Open, Needs TriagePublic

Description

SVG image wikisyntax can't use "lang=zh-hant". for example:
https://commons.wikimedia.org/wiki/File:First_Ionization_Energy.svg

In the SVG, systemLanguage include en, fr, de, zh-hans, zh-hant etc.

[[File:First Ionization Energy.svg|thumb|lang=en]] displayed in English;
[[File:First Ionization Energy.svg|thumb|lang=fr]] displayed in French;
[[File:First Ionization Energy.svg|thumb|lang=zh-hans]] displayed in Simplified Chinese;
but [[File:First Ionization Energy.svg|thumb|lang=zh-hant]] error is displayed as Simplified Chinese, the correct display should be Traditional Chinese.

see test case:

PS: Like T154132, "lang=zh-Hant" can't work:

[[File:First Ionization Energy.svg|thumb|lang=zh-Hant]] error is displayed as English

Event Timeline

Shizhao created this task.Dec 28 2016, 2:34 PM
Restricted Application added subscribers: Cosine02, Aklapper. · View Herald TranscriptDec 28 2016, 2:34 PM
Shizhao updated the task description. (Show Details)Dec 28 2016, 2:36 PM
Shizhao updated the task description. (Show Details)Dec 28 2016, 2:50 PM
Base added a subscriber: Base.Dec 28 2016, 2:54 PM

This is the same problem as in T125710. The reason is that the language code from the SVG is in BCP 47 format and this value is set as environment variable LANG. The environment variable LANG must be in the POSIX format which has a different syntax. rsvg tries to convert this value back to a BCP 47 format and compare this with the SVG languages. As far as I know it uses the first matching value and therefor it uses zh-hans. When the order in the SVG is different an other language may selected.

The only way to solve this problem is to separate the language variables.
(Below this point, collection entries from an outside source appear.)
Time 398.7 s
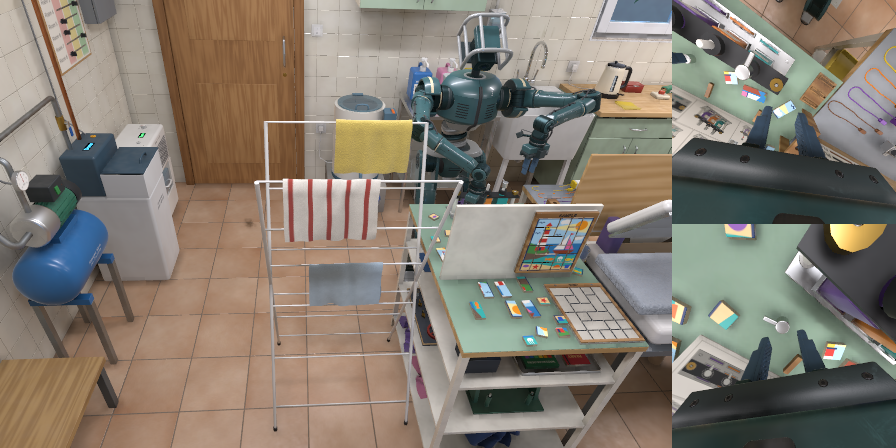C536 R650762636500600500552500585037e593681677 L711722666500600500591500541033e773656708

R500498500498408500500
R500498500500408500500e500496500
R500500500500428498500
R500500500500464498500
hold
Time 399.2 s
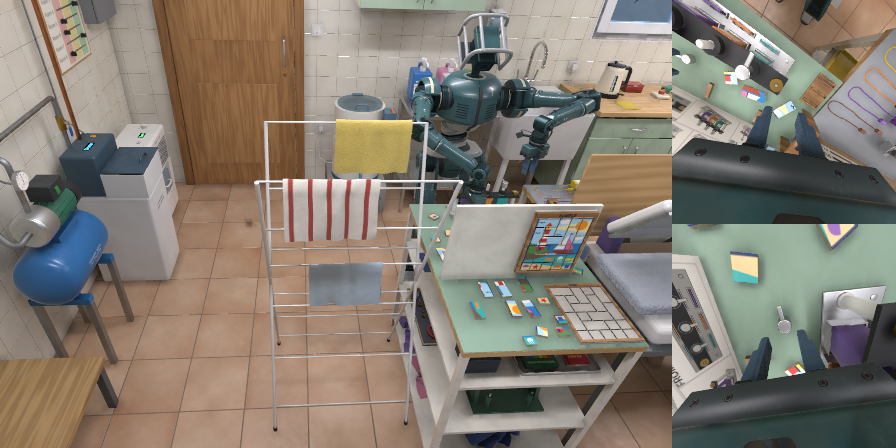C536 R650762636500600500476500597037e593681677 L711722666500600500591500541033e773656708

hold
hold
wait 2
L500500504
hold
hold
The LANG variable must be in POSIX format and should be only used for system messages in rsvg. rsvg should get a new variable or parameter for selecting the language for the SVG.
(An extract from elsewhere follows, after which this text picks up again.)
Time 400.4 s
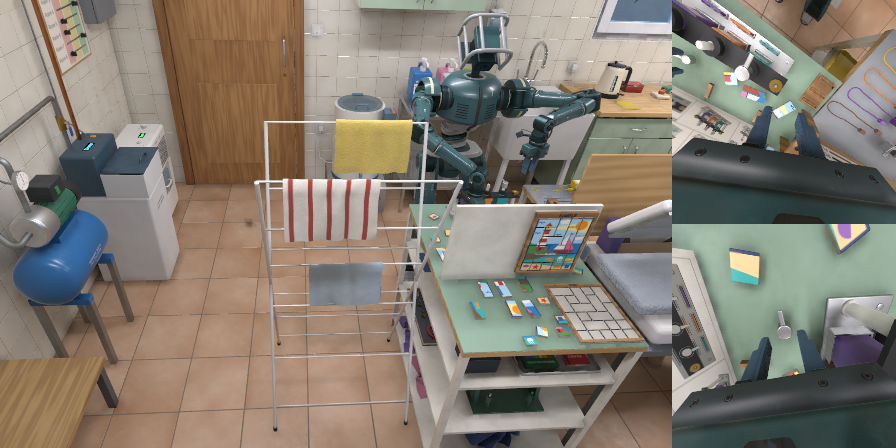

Glrx added subscribers: PhiLiP, Glrx.EditedDec 28 2016, 10:31 PM

There is a problem, but it is not with wikisyntax but rather librsvg. See T154132 which shows that different PNG filenames are generated for zh-hans and zh-hant, so the implication is librsvg mishandled the lang argument. @Fomafix is correct that this is also discussed at T125710, but I don't know enough about librsvg to assess the details.

IIRC, SVG.php notices there is a lang param and sets the LANG environment variable before calling librsvg.

That should be a typecheck violation because SVG.php is putting an IETF langtag string (which uses hyphens) into something that should be a Unix locale string (which uses underscores and may have other dirt at the end).

But there's also a typecheck violation inside librsvg because it, from what I've seen, plays fast and loose with langtag strings and locale strings.

The two may balance out.

Sometime back, @PhiLiP submitted a patch for librsvg:
https://bugzilla.gnome.org/attachment.cgi?id=320316&action=diff

That patch is ill advised, but it also shows that the unpatched librsvg is improperly matching langtags. Look at the left side diff around rsvg-cond.c line 105 to 111. The code does an improper substr match. Let a = "zh-Hans" and b = "zh-Hant". The strings should not match, but the code sees a hyphen at position 2 in b, so it checks the case-insensitive match up to the hyphen at line 111, sees "zh" equals "zh", and declares erroneously the two match. The matching algorithm does not follow the rules laid out in the SVG 1.1 specification. I gave an example of what the code should be, but I can barely use phabricator and don't know Bugzilla or even have an account there.

librsvg doing an improper hyphen match explains why @Shizhao only saw zh-Hans when he asked for zh-Hant.

librsvg may do what we want it to do with the LANG environment variable. I suspect it converts the underscores to hyphens and may even strip off the Unicode charset locale info, but wiki feeds it with a string that already has hyphens, so librsvg does not have to do any character manipulation. The matching bug could also be explained with a="zh_Hans" and b="zh-Hant", but that would mean librsvg took the input langtag and changed its hyphen to an underscore. That just seems implausible, but I have not examined the librsvg code beyond looking at PhLiP's patch diff.

Right now, I think this issue is just an upstream librsvg bug. It's dirty, but I doubt that MediaWiki needs to convert the langtag to a UNIX/POSIX locale string for librsvg even though that would make the LANG environment variable the proper type according to the operating system specification. Moreover, feeding librsvg a locale string would not fix librsvg's langtag matching bug.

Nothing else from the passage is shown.